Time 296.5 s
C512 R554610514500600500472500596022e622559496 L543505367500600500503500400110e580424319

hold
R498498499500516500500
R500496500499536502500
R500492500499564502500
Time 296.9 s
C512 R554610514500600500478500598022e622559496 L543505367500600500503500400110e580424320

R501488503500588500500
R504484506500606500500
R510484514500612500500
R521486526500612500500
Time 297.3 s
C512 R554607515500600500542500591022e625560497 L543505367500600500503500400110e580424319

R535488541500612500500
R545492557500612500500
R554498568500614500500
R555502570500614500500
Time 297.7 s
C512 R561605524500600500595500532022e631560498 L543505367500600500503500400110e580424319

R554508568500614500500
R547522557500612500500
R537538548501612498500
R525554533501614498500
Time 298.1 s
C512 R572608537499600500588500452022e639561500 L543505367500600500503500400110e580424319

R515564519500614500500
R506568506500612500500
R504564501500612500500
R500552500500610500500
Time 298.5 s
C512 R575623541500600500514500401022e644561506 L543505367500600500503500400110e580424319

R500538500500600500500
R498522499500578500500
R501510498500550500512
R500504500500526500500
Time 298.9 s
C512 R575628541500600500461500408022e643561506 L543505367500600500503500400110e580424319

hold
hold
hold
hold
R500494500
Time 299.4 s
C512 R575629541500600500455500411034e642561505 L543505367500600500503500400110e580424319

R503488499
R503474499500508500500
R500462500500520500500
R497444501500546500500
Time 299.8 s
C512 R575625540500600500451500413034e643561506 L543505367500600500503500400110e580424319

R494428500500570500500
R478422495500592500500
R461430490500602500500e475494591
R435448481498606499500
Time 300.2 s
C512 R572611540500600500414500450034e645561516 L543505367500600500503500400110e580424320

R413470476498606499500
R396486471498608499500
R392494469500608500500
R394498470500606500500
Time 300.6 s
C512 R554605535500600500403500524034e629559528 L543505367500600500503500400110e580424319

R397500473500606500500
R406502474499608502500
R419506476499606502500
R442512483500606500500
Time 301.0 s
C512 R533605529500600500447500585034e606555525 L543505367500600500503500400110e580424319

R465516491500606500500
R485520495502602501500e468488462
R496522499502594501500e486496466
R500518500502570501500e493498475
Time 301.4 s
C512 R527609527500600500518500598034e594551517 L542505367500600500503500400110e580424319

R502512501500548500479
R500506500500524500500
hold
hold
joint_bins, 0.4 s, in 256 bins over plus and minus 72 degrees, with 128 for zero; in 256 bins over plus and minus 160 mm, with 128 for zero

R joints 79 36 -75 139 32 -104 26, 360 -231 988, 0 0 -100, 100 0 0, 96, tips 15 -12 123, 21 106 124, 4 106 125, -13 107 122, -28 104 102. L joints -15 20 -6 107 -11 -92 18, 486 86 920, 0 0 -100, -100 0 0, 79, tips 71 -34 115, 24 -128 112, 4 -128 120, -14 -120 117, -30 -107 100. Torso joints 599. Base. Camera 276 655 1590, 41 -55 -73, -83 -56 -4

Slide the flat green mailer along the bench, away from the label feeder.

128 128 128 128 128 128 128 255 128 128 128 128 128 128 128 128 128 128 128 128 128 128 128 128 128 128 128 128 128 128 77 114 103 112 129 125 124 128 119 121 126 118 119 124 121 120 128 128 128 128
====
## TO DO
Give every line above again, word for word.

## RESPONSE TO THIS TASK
Time 296.5 s
C512 R554610514500600500472500596022e622559496 L543505367500600500503500400110e580424319

hold
R498498499500516500500
R500496500499536502500
R500492500499564502500
Time 296.9 s
C512 R554610514500600500478500598022e622559496 L543505367500600500503500400110e580424320

R501488503500588500500
R504484506500606500500
R510484514500612500500
R521486526500612500500
Time 297.3 s
C512 R554607515500600500542500591022e625560497 L543505367500600500503500400110e580424319

R535488541500612500500
R545492557500612500500
R554498568500614500500
R555502570500614500500
Time 297.7 s
C512 R561605524500600500595500532022e631560498 L543505367500600500503500400110e580424319

R554508568500614500500
R547522557500612500500
R537538548501612498500
R525554533501614498500
Time 298.1 s
C512 R572608537499600500588500452022e639561500 L543505367500600500503500400110e580424319

R515564519500614500500
R506568506500612500500
R504564501500612500500
R500552500500610500500
Time 298.5 s
C512 R575623541500600500514500401022e644561506 L543505367500600500503500400110e580424319

R500538500500600500500
R498522499500578500500
R501510498500550500512
R500504500500526500500
Time 298.9 s
C512 R575628541500600500461500408022e643561506 L543505367500600500503500400110e580424319

hold
hold
hold
hold
R500494500
Time 299.4 s
C512 R575629541500600500455500411034e642561505 L543505367500600500503500400110e580424319

R503488499
R503474499500508500500
R500462500500520500500
R497444501500546500500
Time 299.8 s
C512 R575625540500600500451500413034e643561506 L543505367500600500503500400110e580424319

R494428500500570500500
R478422495500592500500
R461430490500602500500e475494591
R435448481498606499500
Time 300.2 s
C512 R572611540500600500414500450034e645561516 L543505367500600500503500400110e580424320

R413470476498606499500
R396486471498608499500
R392494469500608500500
R394498470500606500500
Time 300.6 s
C512 R554605535500600500403500524034e629559528 L543505367500600500503500400110e580424319

R397500473500606500500
R406502474499608502500
R419506476499606502500
R442512483500606500500
Time 301.0 s
C512 R533605529500600500447500585034e606555525 L543505367500600500503500400110e580424319

R465516491500606500500
R485520495502602501500e468488462
R496522499502594501500e486496466
R500518500502570501500e493498475
Time 301.4 s
C512 R527609527500600500518500598034e594551517 L542505367500600500503500400110e580424319

R502512501500548500479
R500506500500524500500
hold
hold
joint_bins, 0.4 s, in 256 bins over plus and minus 72 degrees, with 128 for zero; in 256 bins over plus and minus 160 mm, with 128 for zero

R joints 79 36 -75 139 32 -104 26, 360 -231 988, 0 0 -100, 100 0 0, 96, tips 15 -12 123, 21 106 124, 4 106 125, -13 107 122, -28 104 102. L joints -15 20 -6 107 -11 -92 18, 486 86 920, 0 0 -100, -100 0 0, 79, tips 71 -34 115, 24 -128 112, 4 -128 120, -14 -120 117, -30 -107 100. Torso joints 599. Base. Camera 276 655 1590, 41 -55 -73, -83 -56 -4

Slide the flat green mailer along the bench, away from the label feeder.

128 128 128 128 128 128 128 255 128 128 128 128 128 128 128 128 128 128 128 128 128 128 128 128 128 128 128 128 128 128 77 114 103 112 129 125 124 128 119 121 126 118 119 124 121 120 128 128 128 128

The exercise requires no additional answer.